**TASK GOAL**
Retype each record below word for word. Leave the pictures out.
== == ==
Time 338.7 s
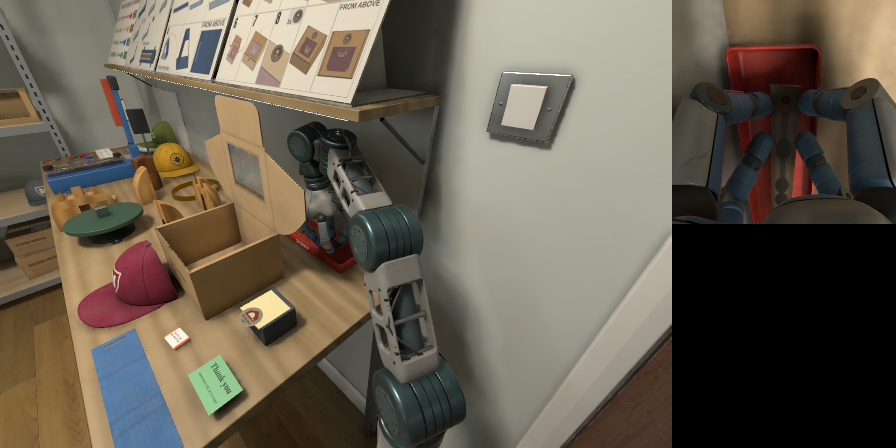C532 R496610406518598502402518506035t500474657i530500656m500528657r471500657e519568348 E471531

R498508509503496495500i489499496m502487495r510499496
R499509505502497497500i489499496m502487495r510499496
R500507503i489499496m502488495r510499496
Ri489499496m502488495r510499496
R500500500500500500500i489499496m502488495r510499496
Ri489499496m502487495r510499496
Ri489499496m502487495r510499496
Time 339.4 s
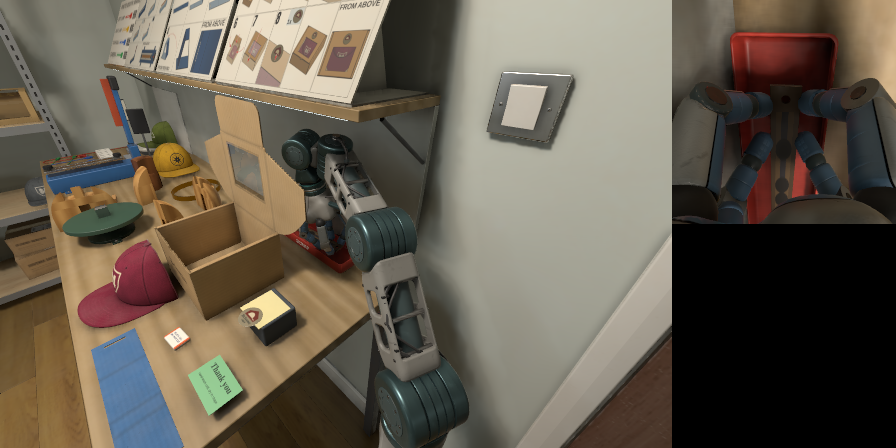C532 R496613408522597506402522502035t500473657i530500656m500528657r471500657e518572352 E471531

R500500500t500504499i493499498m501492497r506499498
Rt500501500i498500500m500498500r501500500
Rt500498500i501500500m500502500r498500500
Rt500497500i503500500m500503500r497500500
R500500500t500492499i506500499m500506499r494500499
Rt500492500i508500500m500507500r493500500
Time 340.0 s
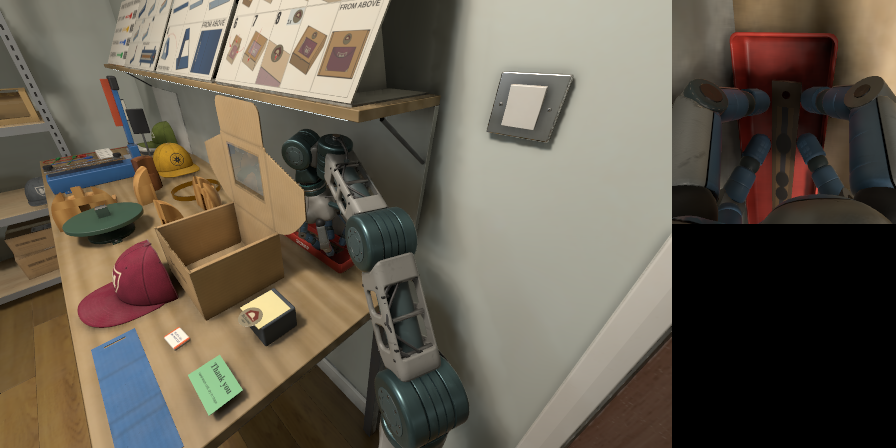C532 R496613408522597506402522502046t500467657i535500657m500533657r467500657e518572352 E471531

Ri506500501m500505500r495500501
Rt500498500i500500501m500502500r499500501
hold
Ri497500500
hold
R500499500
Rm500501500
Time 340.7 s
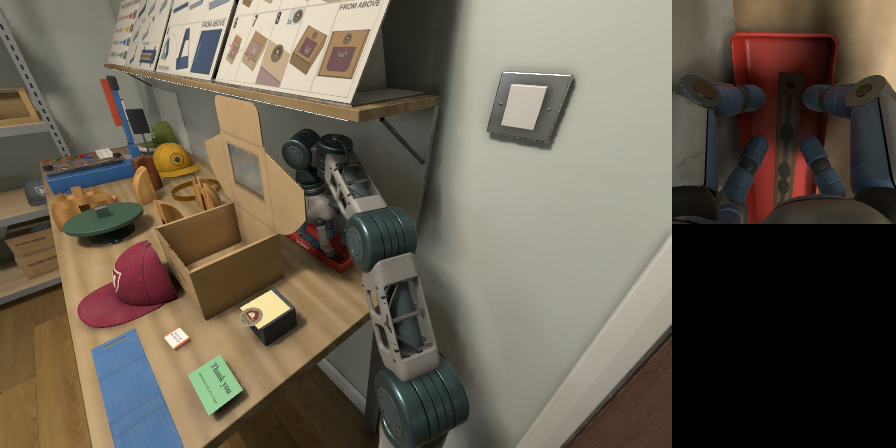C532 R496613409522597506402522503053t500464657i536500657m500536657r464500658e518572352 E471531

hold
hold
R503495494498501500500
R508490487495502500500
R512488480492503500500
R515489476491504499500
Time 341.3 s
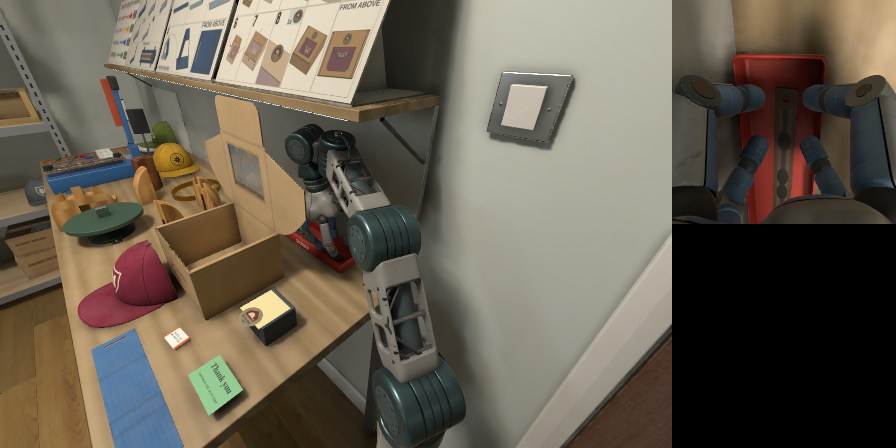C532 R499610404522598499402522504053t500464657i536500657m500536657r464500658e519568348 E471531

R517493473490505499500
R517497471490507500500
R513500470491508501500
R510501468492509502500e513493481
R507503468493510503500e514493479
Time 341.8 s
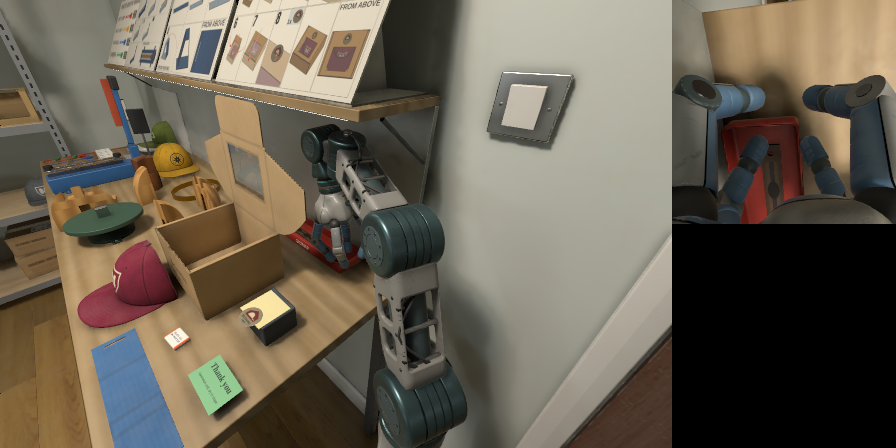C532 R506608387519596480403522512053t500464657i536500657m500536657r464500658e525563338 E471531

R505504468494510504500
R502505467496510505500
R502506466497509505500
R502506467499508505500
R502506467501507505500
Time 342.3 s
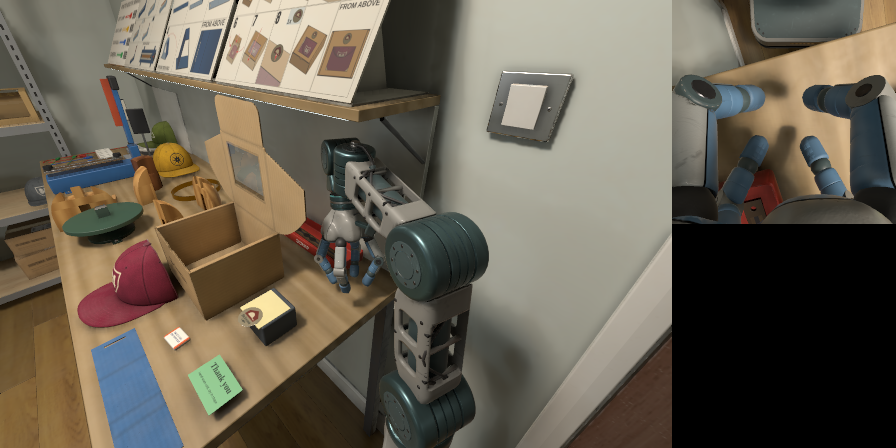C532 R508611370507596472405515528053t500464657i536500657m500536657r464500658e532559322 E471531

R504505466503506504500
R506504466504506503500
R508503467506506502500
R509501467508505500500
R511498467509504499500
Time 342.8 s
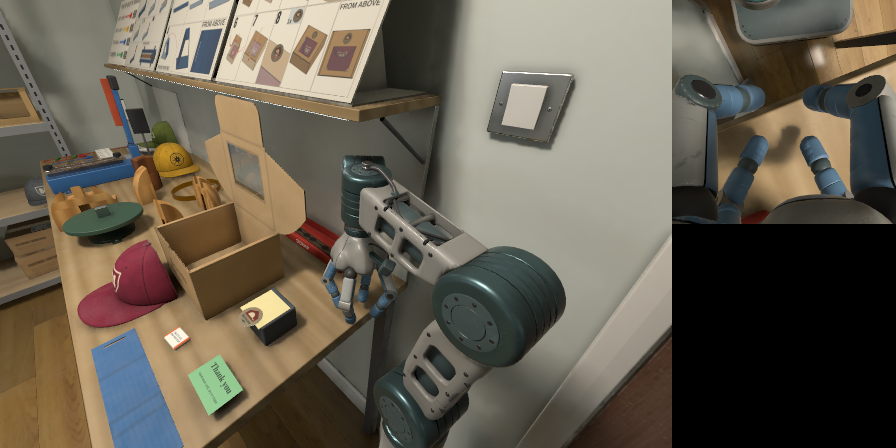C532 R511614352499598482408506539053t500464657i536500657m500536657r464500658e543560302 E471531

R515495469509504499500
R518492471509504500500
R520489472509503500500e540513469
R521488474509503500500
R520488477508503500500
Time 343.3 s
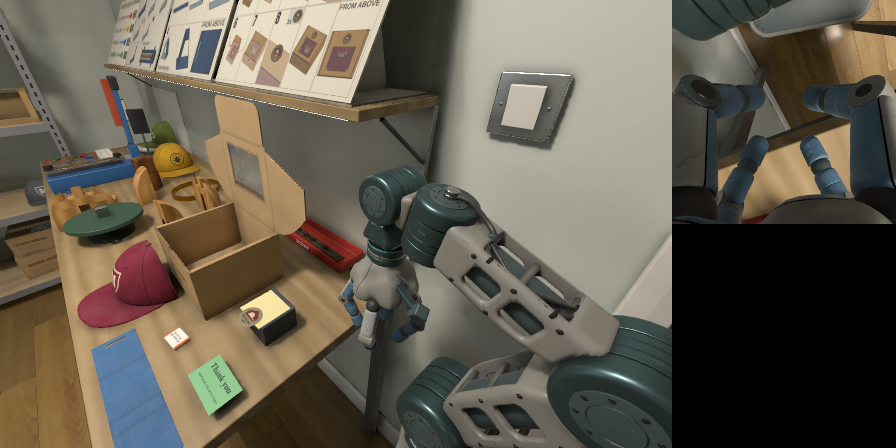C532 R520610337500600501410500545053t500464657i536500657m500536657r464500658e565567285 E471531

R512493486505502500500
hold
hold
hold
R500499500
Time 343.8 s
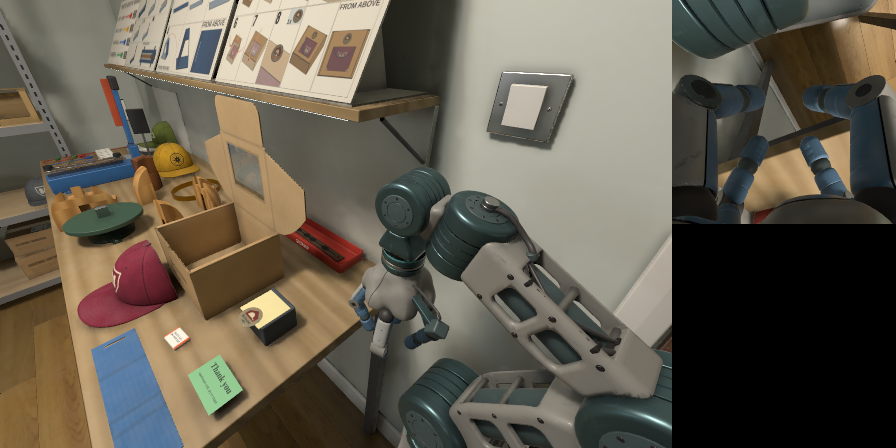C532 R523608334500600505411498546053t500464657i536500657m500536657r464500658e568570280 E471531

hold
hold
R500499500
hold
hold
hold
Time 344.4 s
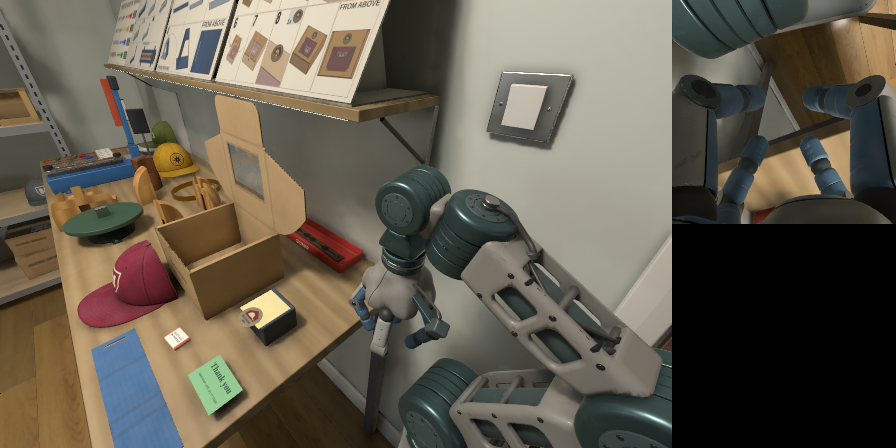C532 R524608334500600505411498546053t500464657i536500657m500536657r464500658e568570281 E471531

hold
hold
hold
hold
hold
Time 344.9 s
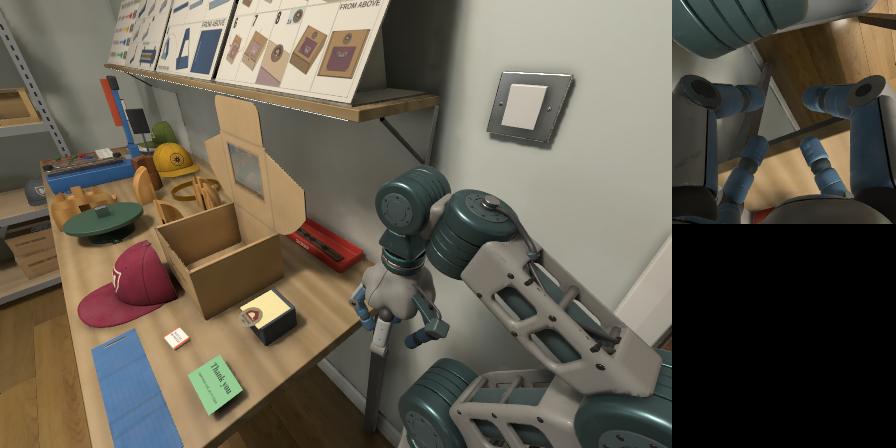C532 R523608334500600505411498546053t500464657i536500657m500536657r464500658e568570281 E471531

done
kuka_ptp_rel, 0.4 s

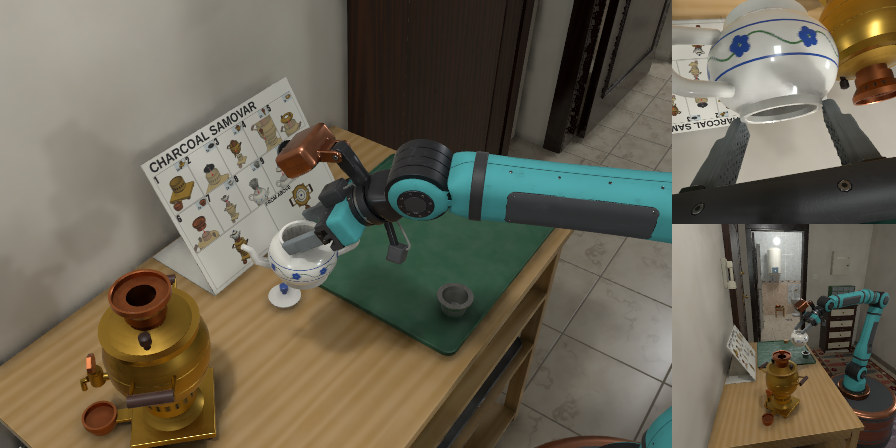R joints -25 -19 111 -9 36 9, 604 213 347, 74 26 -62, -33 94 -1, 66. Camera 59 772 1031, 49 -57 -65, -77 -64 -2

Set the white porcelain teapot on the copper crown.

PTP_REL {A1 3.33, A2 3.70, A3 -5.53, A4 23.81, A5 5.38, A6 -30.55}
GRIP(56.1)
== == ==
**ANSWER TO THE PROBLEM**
Time 338.7 s
C532 R496610406518598502402518506035t500474657i530500656m500528657r471500657e519568348 E471531

R498508509503496495500i489499496m502487495r510499496
R499509505502497497500i489499496m502487495r510499496
R500507503i489499496m502488495r510499496
Ri489499496m502488495r510499496
R500500500500500500500i489499496m502488495r510499496
Ri489499496m502487495r510499496
Ri489499496m502487495r510499496
Time 339.4 s
C532 R496613408522597506402522502035t500473657i530500656m500528657r471500657e518572352 E471531

R500500500t500504499i493499498m501492497r506499498
Rt500501500i498500500m500498500r501500500
Rt500498500i501500500m500502500r498500500
Rt500497500i503500500m500503500r497500500
R500500500t500492499i506500499m500506499r494500499
Rt500492500i508500500m500507500r493500500
Time 340.0 s
C532 R496613408522597506402522502046t500467657i535500657m500533657r467500657e518572352 E471531

Ri506500501m500505500r495500501
Rt500498500i500500501m500502500r499500501
hold
Ri497500500
hold
R500499500
Rm500501500
Time 340.7 s
C532 R496613409522597506402522503053t500464657i536500657m500536657r464500658e518572352 E471531

hold
hold
R503495494498501500500
R508490487495502500500
R512488480492503500500
R515489476491504499500
Time 341.3 s
C532 R499610404522598499402522504053t500464657i536500657m500536657r464500658e519568348 E471531

R517493473490505499500
R517497471490507500500
R513500470491508501500
R510501468492509502500e513493481
R507503468493510503500e514493479
Time 341.8 s
C532 R506608387519596480403522512053t500464657i536500657m500536657r464500658e525563338 E471531

R505504468494510504500
R502505467496510505500
R502506466497509505500
R502506467499508505500
R502506467501507505500
Time 342.3 s
C532 R508611370507596472405515528053t500464657i536500657m500536657r464500658e532559322 E471531

R504505466503506504500
R506504466504506503500
R508503467506506502500
R509501467508505500500
R511498467509504499500
Time 342.8 s
C532 R511614352499598482408506539053t500464657i536500657m500536657r464500658e543560302 E471531

R515495469509504499500
R518492471509504500500
R520489472509503500500e540513469
R521488474509503500500
R520488477508503500500
Time 343.3 s
C532 R520610337500600501410500545053t500464657i536500657m500536657r464500658e565567285 E471531

R512493486505502500500
hold
hold
hold
R500499500
Time 343.8 s
C532 R523608334500600505411498546053t500464657i536500657m500536657r464500658e568570280 E471531

hold
hold
R500499500
hold
hold
hold
Time 344.4 s
C532 R524608334500600505411498546053t500464657i536500657m500536657r464500658e568570281 E471531

hold
hold
hold
hold
hold
Time 344.9 s
C532 R523608334500600505411498546053t500464657i536500657m500536657r464500658e568570281 E471531

done
kuka_ptp_rel, 0.4 s

R joints -25 -19 111 -9 36 9, 604 213 347, 74 26 -62, -33 94 -1, 66. Camera 59 772 1031, 49 -57 -65, -77 -64 -2

Set the white porcelain teapot on the copper crown.

PTP_REL {A1 3.33, A2 3.70, A3 -5.53, A4 23.81, A5 5.38, A6 -30.55}
GRIP(56.1)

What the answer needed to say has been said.